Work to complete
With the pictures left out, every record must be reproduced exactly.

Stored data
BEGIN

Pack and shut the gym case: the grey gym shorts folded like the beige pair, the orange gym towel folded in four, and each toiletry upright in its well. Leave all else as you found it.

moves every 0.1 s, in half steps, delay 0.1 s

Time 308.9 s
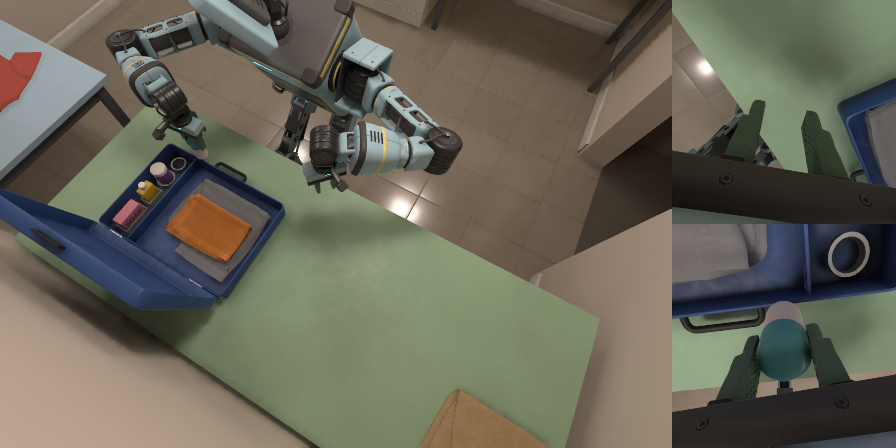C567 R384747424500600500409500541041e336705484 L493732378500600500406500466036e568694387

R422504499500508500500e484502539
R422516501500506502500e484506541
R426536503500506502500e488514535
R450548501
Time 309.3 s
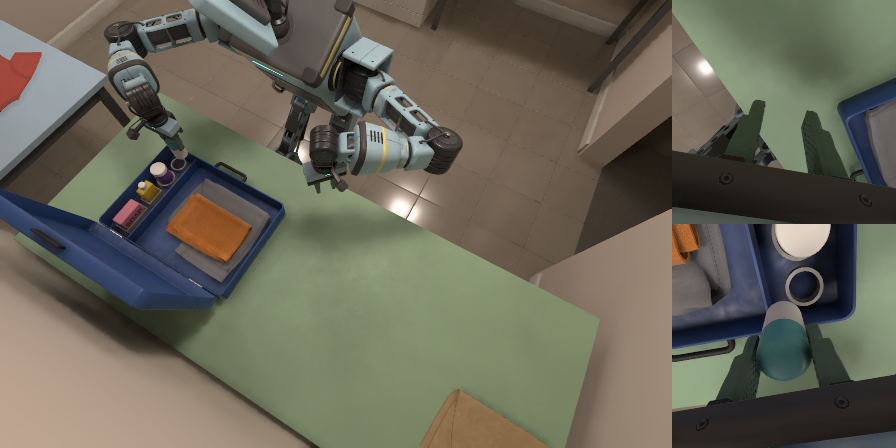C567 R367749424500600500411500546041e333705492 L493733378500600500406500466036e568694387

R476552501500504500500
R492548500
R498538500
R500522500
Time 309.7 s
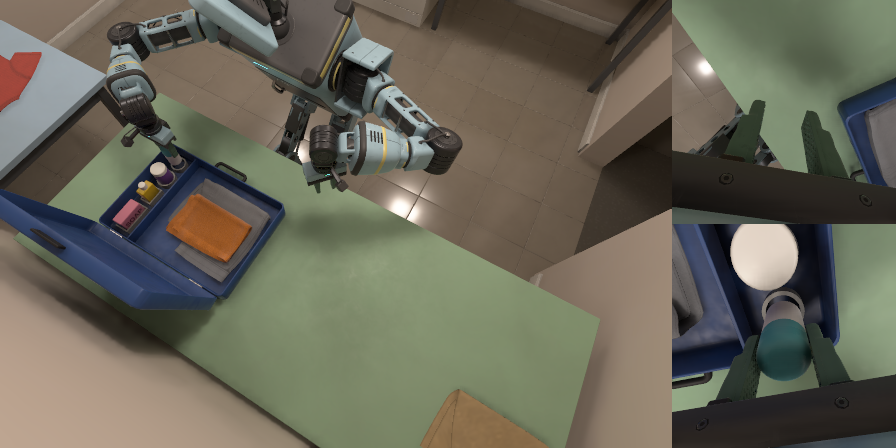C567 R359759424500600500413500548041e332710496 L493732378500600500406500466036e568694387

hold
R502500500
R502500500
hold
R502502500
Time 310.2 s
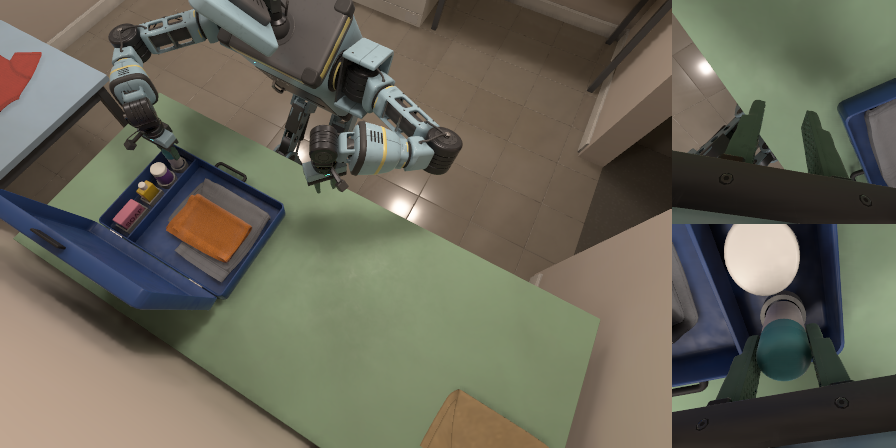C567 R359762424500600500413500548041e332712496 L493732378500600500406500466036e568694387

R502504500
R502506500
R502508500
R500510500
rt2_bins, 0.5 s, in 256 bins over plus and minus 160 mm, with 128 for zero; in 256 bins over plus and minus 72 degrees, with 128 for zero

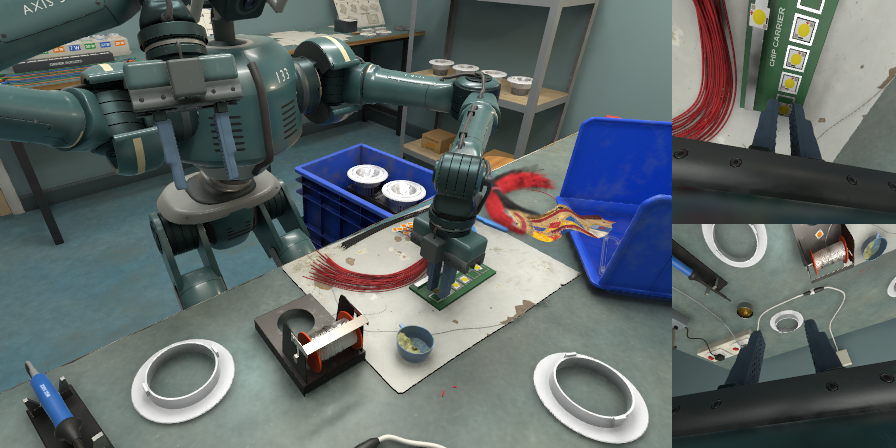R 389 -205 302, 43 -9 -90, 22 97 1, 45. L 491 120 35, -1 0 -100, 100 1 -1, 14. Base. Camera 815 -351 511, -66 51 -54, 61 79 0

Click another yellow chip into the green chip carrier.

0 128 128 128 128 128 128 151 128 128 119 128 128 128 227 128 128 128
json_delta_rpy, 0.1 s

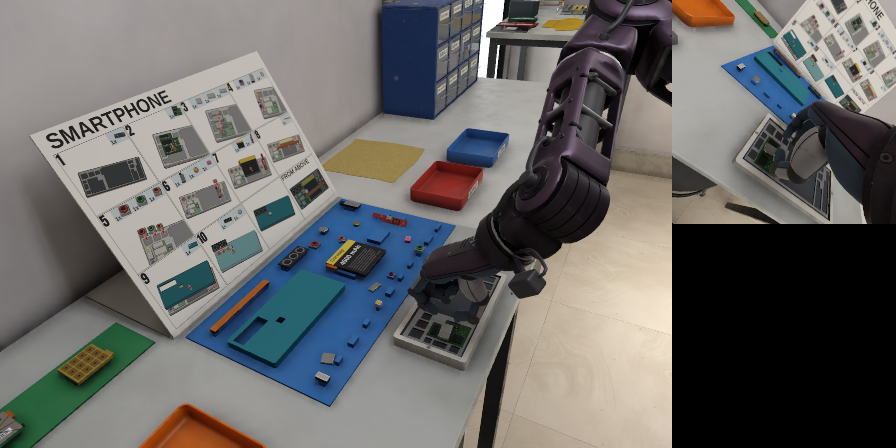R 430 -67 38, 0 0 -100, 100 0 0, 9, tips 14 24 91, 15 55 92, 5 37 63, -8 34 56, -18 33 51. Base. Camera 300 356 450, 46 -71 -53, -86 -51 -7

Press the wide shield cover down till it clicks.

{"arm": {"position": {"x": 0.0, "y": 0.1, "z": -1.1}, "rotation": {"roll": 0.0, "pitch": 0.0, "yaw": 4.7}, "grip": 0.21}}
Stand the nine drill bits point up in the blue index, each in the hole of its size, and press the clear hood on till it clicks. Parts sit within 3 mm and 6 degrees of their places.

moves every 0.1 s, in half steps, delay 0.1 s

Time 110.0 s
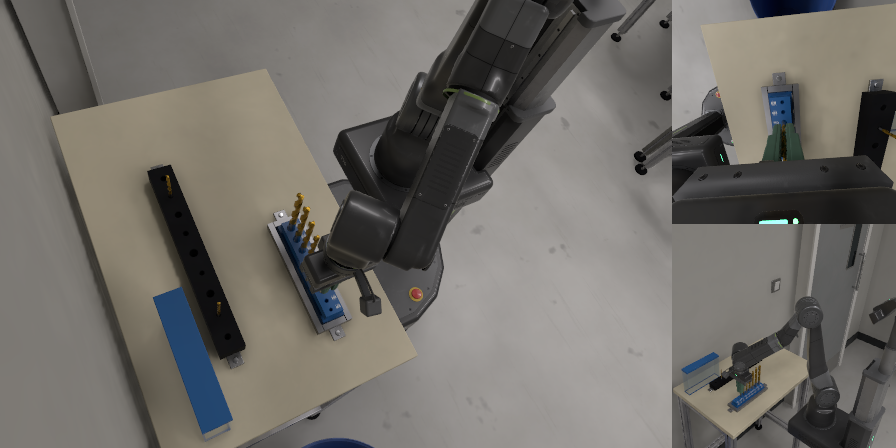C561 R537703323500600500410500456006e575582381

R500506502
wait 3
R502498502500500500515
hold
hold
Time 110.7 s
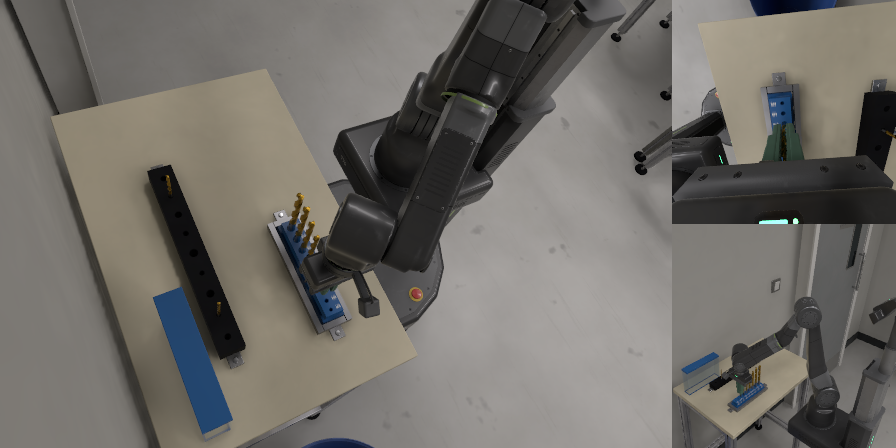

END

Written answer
Pack and shut the gym case: the grey gym shorts folded like the beige pair, the orange gym towel folded in four, and each toiletry upright in its well. Leave all else as you found it.

moves every 0.1 s, in half steps, delay 0.1 s

Time 308.9 s
C567 R384747424500600500409500541041e336705484 L493732378500600500406500466036e568694387

R422504499500508500500e484502539
R422516501500506502500e484506541
R426536503500506502500e488514535
R450548501
Time 309.3 s
C567 R367749424500600500411500546041e333705492 L493733378500600500406500466036e568694387

R476552501500504500500
R492548500
R498538500
R500522500
Time 309.7 s
C567 R359759424500600500413500548041e332710496 L493732378500600500406500466036e568694387

hold
R502500500
R502500500
hold
R502502500
Time 310.2 s
C567 R359762424500600500413500548041e332712496 L493732378500600500406500466036e568694387

R502504500
R502506500
R502508500
R500510500
rt2_bins, 0.5 s, in 256 bins over plus and minus 160 mm, with 128 for zero; in 256 bins over plus and minus 72 degrees, with 128 for zero

R 389 -205 302, 43 -9 -90, 22 97 1, 45. L 491 120 35, -1 0 -100, 100 1 -1, 14. Base. Camera 815 -351 511, -66 51 -54, 61 79 0

Click another yellow chip into the green chip carrier.

0 128 128 128 128 128 128 151 128 128 119 128 128 128 227 128 128 128
json_delta_rpy, 0.1 s

R 430 -67 38, 0 0 -100, 100 0 0, 9, tips 14 24 91, 15 55 92, 5 37 63, -8 34 56, -18 33 51. Base. Camera 300 356 450, 46 -71 -53, -86 -51 -7

Press the wide shield cover down till it clicks.

{"arm": {"position": {"x": 0.0, "y": 0.1, "z": -1.1}, "rotation": {"roll": 0.0, "pitch": 0.0, "yaw": 4.7}, "grip": 0.21}}
Stand the nine drill bits point up in the blue index, each in the hole of its size, and press the clear hood on till it clicks. Parts sit within 3 mm and 6 degrees of their places.

moves every 0.1 s, in half steps, delay 0.1 s

Time 110.0 s
C561 R537703323500600500410500456006e575582381

R500506502
wait 3
R502498502500500500515
hold
hold
Time 110.7 s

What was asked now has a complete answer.